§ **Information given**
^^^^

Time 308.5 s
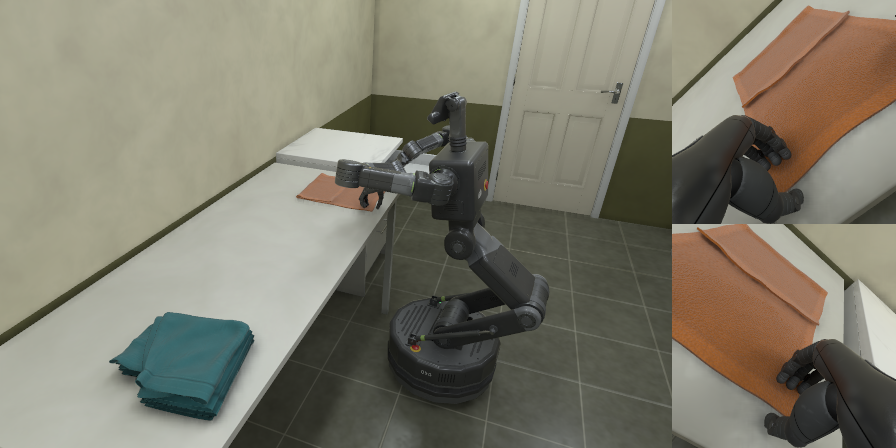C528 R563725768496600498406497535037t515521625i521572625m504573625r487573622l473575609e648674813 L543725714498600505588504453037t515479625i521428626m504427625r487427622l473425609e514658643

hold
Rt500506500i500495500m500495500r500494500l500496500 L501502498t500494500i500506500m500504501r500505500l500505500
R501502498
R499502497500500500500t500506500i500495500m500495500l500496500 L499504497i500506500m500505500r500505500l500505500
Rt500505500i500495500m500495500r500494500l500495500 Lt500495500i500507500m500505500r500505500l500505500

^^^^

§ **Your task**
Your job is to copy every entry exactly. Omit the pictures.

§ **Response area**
Time 308.5 s
C528 R563725768496600498406497535037t515521625i521572625m504573625r487573622l473575609e648674813 L543725714498600505588504453037t515479625i521428626m504427625r487427622l473425609e514658643

hold
Rt500506500i500495500m500495500r500494500l500496500 L501502498t500494500i500506500m500504501r500505500l500505500
R501502498
R499502497500500500500t500506500i500495500m500495500l500496500 L499504497i500506500m500505500r500505500l500505500
Rt500505500i500495500m500495500r500494500l500495500 Lt500495500i500507500m500505500r500505500l500505500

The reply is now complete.